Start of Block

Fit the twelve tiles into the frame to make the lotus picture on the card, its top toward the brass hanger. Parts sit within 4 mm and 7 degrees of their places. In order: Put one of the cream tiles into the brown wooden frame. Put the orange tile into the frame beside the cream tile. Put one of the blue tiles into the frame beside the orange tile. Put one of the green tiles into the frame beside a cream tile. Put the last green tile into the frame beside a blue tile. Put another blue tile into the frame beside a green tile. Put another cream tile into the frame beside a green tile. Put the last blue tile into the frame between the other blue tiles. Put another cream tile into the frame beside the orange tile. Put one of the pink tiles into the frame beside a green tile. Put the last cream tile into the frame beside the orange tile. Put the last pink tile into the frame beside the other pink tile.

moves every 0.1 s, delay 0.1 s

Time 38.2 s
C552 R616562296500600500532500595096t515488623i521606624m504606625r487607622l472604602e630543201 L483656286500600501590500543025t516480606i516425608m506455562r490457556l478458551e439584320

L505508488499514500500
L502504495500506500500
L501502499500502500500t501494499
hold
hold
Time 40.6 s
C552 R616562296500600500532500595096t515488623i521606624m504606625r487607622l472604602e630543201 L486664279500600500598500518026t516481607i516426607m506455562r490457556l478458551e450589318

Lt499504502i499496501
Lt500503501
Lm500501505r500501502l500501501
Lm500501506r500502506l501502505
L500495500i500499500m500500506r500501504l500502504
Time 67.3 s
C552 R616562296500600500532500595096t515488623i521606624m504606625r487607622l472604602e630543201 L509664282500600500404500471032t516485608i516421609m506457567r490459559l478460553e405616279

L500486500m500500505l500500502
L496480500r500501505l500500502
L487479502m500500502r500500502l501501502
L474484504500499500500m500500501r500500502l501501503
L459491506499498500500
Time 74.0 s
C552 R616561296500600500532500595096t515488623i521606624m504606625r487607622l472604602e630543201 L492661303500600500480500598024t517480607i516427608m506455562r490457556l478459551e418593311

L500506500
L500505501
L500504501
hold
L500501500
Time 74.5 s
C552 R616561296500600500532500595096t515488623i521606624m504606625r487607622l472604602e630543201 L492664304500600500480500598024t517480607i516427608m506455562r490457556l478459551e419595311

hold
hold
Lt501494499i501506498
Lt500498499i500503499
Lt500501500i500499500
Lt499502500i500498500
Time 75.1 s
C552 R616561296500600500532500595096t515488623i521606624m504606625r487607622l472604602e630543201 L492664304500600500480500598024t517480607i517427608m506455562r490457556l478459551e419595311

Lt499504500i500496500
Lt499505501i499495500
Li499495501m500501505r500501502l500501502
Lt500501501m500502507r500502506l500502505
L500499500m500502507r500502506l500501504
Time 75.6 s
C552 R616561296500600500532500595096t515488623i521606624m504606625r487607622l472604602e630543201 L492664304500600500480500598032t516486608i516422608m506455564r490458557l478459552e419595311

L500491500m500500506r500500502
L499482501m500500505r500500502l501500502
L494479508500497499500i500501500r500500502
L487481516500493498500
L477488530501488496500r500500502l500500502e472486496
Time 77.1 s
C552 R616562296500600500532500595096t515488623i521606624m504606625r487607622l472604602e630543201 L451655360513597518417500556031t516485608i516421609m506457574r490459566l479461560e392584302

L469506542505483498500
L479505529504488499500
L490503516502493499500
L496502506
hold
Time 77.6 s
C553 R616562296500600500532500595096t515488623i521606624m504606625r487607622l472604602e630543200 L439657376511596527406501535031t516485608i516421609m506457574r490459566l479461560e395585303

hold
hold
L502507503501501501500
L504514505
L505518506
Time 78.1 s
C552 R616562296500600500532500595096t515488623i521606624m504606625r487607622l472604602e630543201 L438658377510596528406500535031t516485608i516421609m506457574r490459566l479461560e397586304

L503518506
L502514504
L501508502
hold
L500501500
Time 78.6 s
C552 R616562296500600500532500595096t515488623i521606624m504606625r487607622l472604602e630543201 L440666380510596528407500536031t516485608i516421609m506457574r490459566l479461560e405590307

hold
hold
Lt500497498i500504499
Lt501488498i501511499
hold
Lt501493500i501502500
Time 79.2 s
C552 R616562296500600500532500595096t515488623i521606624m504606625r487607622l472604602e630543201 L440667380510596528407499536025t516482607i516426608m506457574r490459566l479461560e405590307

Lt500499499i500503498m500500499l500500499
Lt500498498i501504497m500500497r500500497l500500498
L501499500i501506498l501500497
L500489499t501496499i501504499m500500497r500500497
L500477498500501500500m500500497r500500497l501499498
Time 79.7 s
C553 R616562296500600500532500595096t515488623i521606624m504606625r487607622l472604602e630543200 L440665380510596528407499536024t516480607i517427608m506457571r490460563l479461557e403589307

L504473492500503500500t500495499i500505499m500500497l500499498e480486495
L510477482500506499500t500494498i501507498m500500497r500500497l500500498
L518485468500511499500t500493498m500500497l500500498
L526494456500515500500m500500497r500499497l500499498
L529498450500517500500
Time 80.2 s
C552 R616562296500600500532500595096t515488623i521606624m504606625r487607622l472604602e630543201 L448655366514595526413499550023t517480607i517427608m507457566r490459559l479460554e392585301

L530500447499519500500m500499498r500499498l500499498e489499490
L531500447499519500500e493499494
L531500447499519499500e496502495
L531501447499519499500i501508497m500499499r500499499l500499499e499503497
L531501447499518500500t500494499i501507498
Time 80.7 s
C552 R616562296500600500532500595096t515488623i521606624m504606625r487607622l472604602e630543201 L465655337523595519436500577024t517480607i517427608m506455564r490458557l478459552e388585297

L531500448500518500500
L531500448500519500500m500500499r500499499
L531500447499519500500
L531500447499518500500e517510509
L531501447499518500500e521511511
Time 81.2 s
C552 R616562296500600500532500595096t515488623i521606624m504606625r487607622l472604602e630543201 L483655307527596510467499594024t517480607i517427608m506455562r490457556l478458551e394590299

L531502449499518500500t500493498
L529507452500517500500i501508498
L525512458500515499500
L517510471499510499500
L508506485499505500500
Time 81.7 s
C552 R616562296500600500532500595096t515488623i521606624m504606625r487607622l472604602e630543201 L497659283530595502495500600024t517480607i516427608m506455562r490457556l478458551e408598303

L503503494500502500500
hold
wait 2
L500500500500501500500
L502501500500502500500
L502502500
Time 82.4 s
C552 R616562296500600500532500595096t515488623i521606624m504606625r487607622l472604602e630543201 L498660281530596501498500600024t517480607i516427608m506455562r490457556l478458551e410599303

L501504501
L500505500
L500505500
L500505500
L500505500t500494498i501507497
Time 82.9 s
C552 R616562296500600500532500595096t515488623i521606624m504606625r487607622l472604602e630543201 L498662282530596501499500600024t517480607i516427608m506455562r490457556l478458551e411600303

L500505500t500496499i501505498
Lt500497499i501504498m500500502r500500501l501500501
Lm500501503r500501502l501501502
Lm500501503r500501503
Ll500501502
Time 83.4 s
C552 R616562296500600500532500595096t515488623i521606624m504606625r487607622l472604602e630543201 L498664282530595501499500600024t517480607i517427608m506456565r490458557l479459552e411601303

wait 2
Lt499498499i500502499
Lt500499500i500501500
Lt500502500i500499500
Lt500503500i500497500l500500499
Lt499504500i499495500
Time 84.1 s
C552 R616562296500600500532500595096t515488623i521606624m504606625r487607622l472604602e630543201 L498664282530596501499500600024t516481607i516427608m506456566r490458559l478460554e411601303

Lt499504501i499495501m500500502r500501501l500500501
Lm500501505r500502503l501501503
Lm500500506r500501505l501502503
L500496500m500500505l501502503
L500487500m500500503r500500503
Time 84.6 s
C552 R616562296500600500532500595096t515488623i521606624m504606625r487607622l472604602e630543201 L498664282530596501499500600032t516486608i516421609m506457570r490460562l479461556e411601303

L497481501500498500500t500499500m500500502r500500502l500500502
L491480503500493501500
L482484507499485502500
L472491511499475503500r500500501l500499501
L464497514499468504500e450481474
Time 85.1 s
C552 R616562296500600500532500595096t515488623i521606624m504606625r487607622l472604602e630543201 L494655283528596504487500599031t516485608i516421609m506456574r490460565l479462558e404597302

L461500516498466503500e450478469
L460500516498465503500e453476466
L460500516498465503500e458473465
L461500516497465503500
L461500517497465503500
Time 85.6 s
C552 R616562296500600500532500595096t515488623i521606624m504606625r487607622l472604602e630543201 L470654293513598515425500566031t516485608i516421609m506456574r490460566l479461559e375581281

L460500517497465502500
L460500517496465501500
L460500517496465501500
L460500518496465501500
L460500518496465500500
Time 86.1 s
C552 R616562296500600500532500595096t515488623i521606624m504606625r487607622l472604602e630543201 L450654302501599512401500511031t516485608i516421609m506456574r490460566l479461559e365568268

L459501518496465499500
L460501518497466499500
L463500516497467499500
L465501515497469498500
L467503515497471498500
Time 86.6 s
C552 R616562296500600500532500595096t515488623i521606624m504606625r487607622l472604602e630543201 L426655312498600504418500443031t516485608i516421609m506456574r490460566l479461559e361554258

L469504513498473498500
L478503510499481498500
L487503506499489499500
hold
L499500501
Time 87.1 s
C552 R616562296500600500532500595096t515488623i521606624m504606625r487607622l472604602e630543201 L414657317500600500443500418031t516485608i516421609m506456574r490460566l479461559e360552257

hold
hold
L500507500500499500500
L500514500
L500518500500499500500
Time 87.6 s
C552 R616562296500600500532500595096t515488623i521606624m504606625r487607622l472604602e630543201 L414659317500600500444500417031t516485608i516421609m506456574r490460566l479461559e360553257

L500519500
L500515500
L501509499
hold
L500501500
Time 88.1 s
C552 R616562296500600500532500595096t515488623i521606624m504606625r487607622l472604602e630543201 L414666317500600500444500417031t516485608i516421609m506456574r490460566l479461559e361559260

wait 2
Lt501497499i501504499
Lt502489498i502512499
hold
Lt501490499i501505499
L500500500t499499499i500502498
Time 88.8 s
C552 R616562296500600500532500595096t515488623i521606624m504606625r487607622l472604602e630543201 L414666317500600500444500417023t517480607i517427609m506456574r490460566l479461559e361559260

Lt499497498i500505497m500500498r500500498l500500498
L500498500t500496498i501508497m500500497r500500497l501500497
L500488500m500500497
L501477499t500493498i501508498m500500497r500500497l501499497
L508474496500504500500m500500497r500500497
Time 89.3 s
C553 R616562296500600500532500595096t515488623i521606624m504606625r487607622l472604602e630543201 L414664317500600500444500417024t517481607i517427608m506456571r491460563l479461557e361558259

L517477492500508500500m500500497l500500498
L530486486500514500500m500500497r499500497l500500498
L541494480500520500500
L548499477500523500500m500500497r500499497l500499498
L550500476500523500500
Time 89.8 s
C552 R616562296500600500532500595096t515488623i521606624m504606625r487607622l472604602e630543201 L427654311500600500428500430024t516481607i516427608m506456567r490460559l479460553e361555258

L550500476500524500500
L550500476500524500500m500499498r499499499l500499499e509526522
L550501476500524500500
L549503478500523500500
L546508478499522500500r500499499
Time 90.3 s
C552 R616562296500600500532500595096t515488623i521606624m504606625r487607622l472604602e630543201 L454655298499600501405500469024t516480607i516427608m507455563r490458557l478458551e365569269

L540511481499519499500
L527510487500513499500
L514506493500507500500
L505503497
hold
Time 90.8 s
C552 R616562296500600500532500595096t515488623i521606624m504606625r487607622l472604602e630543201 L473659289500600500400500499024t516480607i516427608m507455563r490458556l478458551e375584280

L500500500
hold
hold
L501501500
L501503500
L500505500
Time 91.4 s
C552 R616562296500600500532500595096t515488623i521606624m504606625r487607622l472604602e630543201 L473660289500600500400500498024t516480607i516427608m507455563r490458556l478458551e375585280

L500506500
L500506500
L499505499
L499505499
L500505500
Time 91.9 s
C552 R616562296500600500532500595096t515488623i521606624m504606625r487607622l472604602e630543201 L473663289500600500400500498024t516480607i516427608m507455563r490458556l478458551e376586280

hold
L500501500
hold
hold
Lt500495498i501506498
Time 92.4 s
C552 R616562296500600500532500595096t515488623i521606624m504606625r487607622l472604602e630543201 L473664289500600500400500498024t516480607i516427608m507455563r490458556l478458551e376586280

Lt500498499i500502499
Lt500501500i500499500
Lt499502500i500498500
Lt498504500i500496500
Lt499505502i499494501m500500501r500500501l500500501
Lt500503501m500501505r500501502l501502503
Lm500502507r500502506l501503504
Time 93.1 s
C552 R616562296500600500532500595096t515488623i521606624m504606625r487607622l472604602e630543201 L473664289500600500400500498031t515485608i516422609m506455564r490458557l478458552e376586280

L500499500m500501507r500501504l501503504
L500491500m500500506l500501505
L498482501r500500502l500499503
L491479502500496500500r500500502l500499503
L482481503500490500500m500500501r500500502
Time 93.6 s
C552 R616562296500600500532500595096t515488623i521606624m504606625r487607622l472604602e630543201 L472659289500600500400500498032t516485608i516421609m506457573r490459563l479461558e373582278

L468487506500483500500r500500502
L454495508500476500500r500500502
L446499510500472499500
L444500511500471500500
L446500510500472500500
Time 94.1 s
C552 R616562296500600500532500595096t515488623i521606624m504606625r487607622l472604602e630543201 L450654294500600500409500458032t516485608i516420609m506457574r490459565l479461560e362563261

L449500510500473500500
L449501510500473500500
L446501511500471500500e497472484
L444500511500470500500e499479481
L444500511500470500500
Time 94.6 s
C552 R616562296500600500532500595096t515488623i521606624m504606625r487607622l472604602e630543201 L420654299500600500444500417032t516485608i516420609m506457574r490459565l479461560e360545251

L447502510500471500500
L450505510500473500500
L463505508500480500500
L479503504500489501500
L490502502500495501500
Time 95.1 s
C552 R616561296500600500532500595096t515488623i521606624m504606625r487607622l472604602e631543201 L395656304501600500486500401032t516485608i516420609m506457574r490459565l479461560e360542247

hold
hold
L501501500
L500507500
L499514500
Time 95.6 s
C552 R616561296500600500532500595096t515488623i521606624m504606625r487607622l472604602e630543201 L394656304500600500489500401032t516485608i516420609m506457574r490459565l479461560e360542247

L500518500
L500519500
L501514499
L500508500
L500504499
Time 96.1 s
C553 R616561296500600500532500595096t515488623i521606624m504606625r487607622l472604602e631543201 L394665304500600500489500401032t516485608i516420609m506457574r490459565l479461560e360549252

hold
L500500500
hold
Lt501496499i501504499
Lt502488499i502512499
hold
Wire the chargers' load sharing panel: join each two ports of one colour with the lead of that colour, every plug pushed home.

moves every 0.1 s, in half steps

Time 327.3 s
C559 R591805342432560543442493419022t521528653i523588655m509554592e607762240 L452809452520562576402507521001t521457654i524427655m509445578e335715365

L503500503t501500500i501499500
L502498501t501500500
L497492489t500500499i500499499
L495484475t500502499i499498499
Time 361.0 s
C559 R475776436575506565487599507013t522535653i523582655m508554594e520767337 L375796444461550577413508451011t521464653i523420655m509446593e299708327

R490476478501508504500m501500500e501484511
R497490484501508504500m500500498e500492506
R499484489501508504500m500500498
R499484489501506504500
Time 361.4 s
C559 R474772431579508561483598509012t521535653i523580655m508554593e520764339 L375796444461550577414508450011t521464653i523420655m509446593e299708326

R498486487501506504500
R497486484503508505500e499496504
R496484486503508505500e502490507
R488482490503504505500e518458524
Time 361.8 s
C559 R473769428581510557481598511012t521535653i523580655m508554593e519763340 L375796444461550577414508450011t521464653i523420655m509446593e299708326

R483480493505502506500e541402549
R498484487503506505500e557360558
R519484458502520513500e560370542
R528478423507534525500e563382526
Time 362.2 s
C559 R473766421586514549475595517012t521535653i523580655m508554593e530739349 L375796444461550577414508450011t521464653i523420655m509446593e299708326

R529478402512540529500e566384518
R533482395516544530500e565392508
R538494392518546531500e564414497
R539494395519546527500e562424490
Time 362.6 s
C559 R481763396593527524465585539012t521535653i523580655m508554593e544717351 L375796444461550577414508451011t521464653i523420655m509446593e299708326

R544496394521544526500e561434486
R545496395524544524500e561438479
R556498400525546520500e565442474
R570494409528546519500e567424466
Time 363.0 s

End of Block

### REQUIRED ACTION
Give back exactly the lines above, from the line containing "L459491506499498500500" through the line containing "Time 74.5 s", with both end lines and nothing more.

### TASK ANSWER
L459491506499498500500
Time 74.0 s
C552 R616561296500600500532500595096t515488623i521606624m504606625r487607622l472604602e630543201 L492661303500600500480500598024t517480607i516427608m506455562r490457556l478459551e418593311

L500506500
L500505501
L500504501
hold
L500501500
Time 74.5 s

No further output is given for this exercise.